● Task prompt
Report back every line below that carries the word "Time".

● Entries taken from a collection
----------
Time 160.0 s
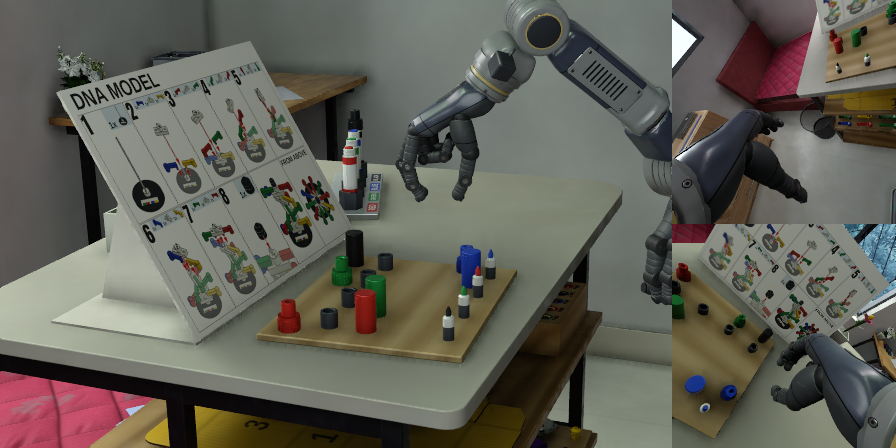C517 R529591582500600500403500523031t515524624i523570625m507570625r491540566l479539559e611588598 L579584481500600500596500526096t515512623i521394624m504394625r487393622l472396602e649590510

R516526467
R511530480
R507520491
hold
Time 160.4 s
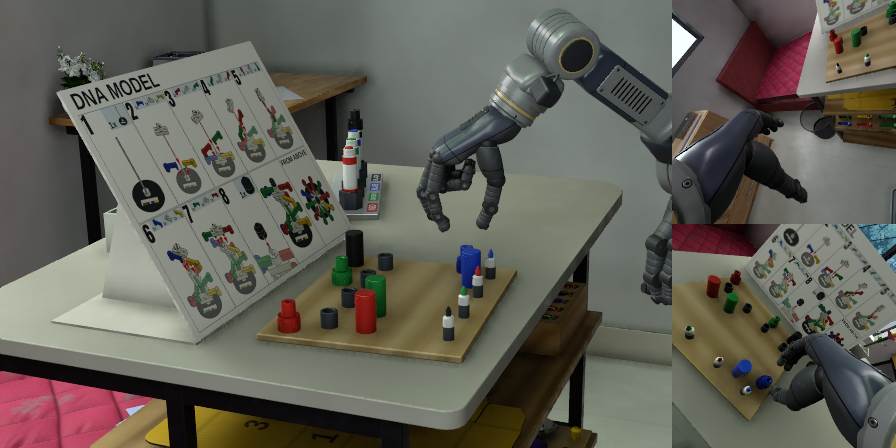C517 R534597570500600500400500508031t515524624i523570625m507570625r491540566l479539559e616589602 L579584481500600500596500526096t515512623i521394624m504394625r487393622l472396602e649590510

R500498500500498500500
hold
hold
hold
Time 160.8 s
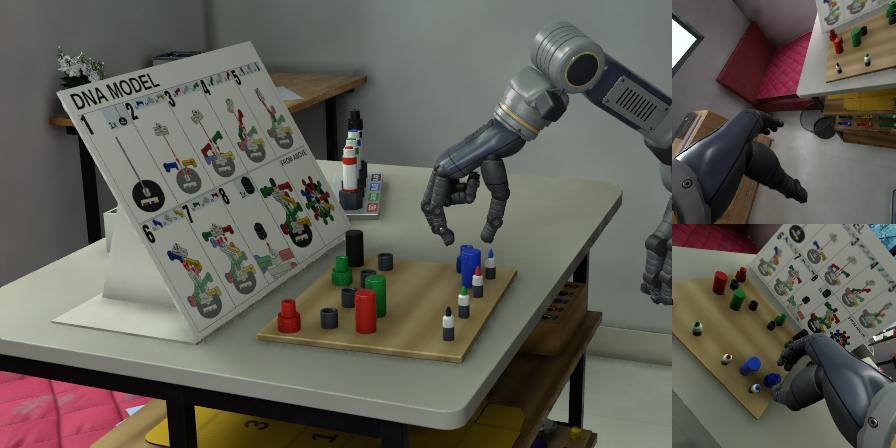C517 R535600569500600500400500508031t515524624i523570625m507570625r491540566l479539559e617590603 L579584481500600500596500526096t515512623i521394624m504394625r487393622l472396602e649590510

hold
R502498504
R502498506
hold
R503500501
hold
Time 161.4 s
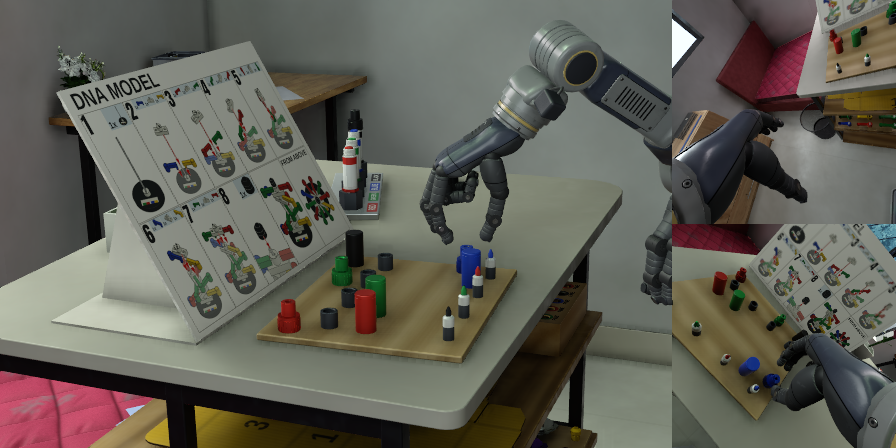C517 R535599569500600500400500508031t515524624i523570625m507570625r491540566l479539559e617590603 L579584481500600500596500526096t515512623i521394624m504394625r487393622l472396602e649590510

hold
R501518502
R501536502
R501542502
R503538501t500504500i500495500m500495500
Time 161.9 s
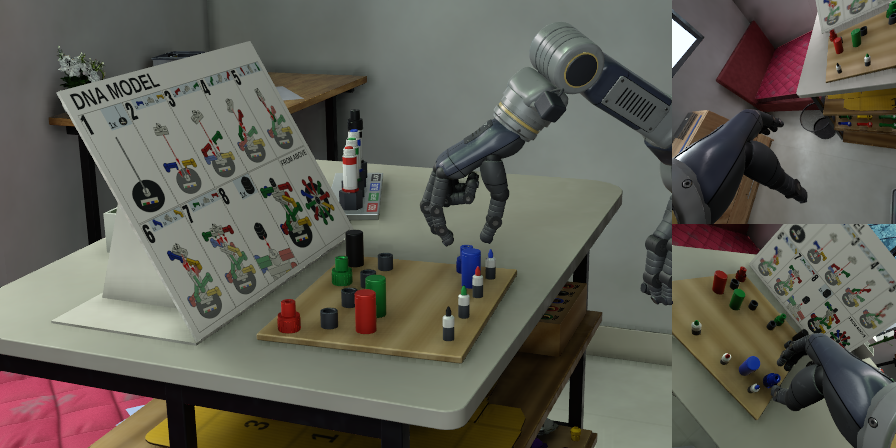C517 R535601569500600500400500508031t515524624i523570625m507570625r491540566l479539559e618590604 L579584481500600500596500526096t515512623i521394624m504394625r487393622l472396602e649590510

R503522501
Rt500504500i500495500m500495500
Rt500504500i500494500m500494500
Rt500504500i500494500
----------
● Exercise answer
Time 160.0 s
Time 160.4 s
Time 160.8 s
Time 161.4 s
Time 161.9 s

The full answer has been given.